I get so confused with people portraying Gen Z as these radical socialists when time after time voting shows they are anything but. Especially Gen Z men as a group are extremely conservative. At least in the US.
More conservative than in the past, but so is the whole country (by votes- most Americans don't vote). Compared to other age groups though, gen z voted less conservative (unless you consider that Harris is basically a conservative)
how does the word "conservative" mean the same thing from generation to generation if the issues important to conservatives change every generation? I'm asking about the term, not the politics
Gen Z adults (21%) are less likely than all generational groups except millennials (21%) to identify as Republican. Meanwhile, 36% of Gen Z adults identify as Democrats, and this rate is similar to other generations, with the exception of Gen Xers, who are less Democratic (31%).
With the exception of millennials (24%), Gen Z adults (28%) are notably less likely than other generational cohorts to identify as conservative. And Gen Z adults (43%) identify as liberal at a higher rate than other generations. A plurality of Gen Z teens (44%) identify as moderate.
You read the Adjuster's manifesto? It's neither "liberal" nor "conservative", but rather, has elements of both the left and right i.e. moderate according to your data. That's just the US. People are incoherent in their ideas.
Gen Z men think being rude and unrespectful will get the girlfriends.

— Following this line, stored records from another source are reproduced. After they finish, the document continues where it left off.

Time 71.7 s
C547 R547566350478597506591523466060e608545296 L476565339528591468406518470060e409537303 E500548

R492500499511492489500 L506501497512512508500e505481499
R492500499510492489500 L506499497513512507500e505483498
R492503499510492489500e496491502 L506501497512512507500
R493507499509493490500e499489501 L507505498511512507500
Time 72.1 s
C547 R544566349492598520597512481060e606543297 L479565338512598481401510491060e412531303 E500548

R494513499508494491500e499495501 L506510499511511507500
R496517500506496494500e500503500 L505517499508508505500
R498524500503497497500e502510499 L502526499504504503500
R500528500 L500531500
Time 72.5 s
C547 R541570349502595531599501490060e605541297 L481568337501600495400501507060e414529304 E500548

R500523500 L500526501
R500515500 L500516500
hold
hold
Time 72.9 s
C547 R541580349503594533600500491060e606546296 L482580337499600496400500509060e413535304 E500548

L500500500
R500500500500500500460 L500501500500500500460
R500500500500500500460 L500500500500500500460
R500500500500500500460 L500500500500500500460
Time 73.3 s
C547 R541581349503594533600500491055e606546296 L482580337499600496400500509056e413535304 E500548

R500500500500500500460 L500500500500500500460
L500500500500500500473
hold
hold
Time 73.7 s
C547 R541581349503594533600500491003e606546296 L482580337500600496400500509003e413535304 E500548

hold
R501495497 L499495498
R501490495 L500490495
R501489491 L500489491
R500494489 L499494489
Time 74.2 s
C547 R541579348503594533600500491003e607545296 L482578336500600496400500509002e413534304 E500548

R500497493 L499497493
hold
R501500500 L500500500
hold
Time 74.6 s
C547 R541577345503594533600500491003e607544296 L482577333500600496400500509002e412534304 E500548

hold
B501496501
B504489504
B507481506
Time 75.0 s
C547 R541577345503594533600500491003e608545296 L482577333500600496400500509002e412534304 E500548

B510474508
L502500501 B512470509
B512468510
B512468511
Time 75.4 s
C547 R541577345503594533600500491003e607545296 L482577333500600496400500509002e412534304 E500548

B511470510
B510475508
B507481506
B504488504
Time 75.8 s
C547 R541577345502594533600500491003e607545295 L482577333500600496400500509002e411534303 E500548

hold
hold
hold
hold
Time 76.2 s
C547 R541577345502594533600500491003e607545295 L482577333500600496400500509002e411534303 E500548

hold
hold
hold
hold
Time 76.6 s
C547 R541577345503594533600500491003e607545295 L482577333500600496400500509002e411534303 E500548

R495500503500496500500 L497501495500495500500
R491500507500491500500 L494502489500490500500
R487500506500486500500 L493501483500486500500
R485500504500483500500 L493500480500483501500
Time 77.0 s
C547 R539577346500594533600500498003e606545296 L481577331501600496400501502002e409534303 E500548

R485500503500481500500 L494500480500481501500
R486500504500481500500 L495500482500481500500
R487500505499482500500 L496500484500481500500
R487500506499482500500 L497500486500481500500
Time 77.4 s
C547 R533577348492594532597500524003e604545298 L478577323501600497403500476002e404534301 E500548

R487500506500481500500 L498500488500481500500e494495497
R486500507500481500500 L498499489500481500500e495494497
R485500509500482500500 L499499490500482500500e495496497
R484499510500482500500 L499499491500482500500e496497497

They are in the not fucking around phase of not fucking around and not finding out.
They are the least liberal generation since they grew up surrounded by the failings of liberalism. They are either hardline conservatives or leftists. Very few fall between those camps
Horseshoe theory is an incorrect oversimplification of extreme politics. If it were true then anarchists would be no different than fascists, which couldn’t be further from the truth.
I’m not asserting that they are close to the same, but that they end up aligning on certain issues more than either “side” would admit, especially at the ends of the horseshoe (like violent frustration over the same things, and disdain for some common institutions).